О пылком музицировании доктора Доброва кто только не вспоминал, кто только не слышал в его исполнении «обрывки вагнеровской увертюры, чаще всего тягучие басы “Тангейзера”». Отец Аллы Александровны учился у Римского — Корсакова. Мать мечтала стать певицей. Брат стал музыкантом.

Обоих завораживала Москва их детства и отрочества. Москва с извозчиками, в белом сугробистом снегу в нетронутых арбатских переулках. Москва, не искалеченная сталинской «великой реконструкцией», со звонящими колоколами, среди которых и колокола храма Христа Спасителя, слышимые в Малом Левшинском.

Но все же от рассказов Аллы Александровны остается ощущение, что чего‑то главного мы не знаем и, конечно, никогда не узнаем. Некая тай на остается, потому что это детство поэта. Поэта — мистика, духовидца, показавшего изнанку нашего мира и множество миров, то и дело пересекающихся с нашим. А свое мифостроительство он начинает в хлебосольном, кого только не видевшем, от Горького до Белого, добровском доме. Об этом свидетельствуют уцелевшие трогательные две его детские тетради. Десятилетний автор сочинения «Юнона», еще вряд ли осознающий, на какой путь он вступил, в предисловии объявляет, что «имел целью позабавить молодежь своеобразной и оригинальной выдумкой “мой собственный мир”».

Память Аллы Александровны и цепко подробна, и музыкально прихотлива, но все вспоминаемое связано, как мне кажется, с главной ее темой, которую можно было бы обозначить словом, мелькнувшим у Пушкина, — самостоянъе.

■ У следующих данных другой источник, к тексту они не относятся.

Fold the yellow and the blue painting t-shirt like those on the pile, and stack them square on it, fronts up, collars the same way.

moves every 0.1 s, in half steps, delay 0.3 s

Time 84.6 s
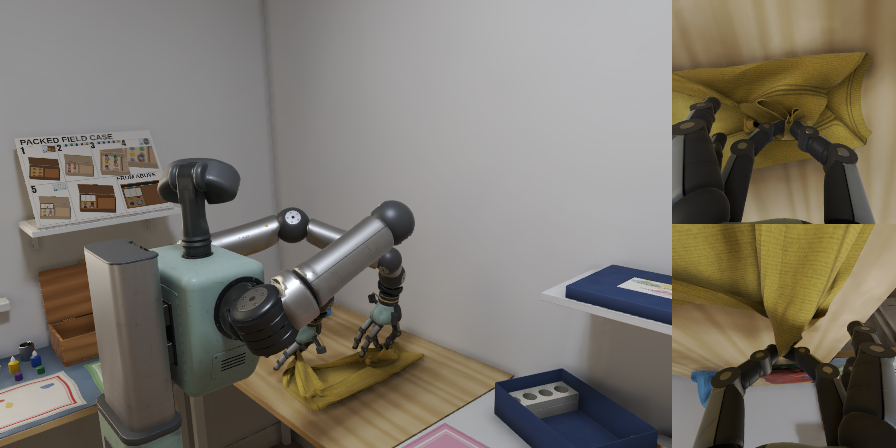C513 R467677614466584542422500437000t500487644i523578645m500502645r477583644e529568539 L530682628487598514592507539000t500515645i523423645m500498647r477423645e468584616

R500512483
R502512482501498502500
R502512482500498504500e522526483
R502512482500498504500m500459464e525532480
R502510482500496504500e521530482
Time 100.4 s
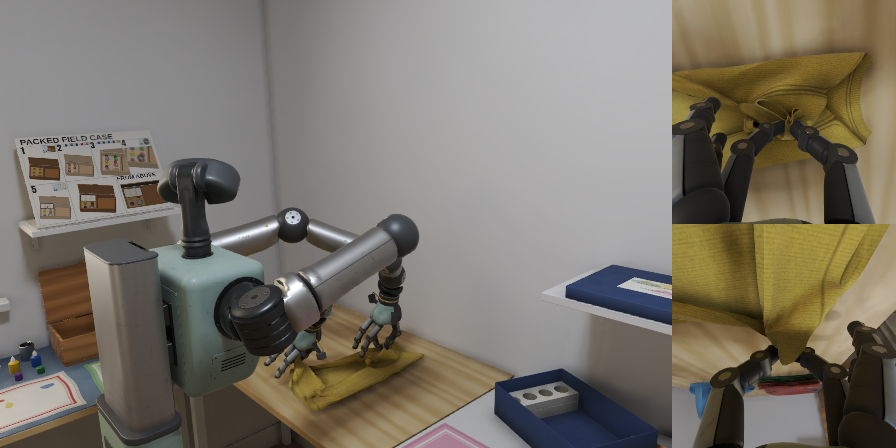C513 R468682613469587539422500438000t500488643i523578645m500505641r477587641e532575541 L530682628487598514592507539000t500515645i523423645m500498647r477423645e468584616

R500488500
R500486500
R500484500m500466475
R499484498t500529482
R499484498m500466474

Самостоянье, несмотря ни на что, перед безбожной, бесчеловечной властью. Перед сминающей душу советской обыденностью, устоять перед которой трудней всего.

Самостояние это не было целеустремленной, сознательной, тем более политической борьбой за что‑то или против чего‑то. Нет, оно было всего лишь естественной формой самозащиты человека, не могущего жить не мысля и не творя. Жить без литературы, без искусства. То была попытка жить более — менее нормальной духовной жизнью в ненормальном, отрицающем ее времени «войн и тираний». Потому в повествовании Аллы Александровны нет политического пафоса.

Уже у сегодняшнего читателя часто возникает недоуменное удивление перед иными, некогда крамольными, текстами. Что тут было запрещать? Но нет, система не перестраховывалась, а безошибочно чувствовала инородность, чужекровность живой культуры. Тем более культуры, связанной с ее христианскими основами, с духовными блужданиями и порывами, которыми жил оборвавшийся Серебряный век.

В чем и в каком кругу утверждалось самостоянье Аллы Александровны Андреевой?

До знакомства с Даниилом Андреевым, еще без настоящего понимания, что вокруг творится, это было семейное увлечение музыкой, потом — живопись, художники, по ее словам, «очень узкий круг людей, с головой погруженных в искусство».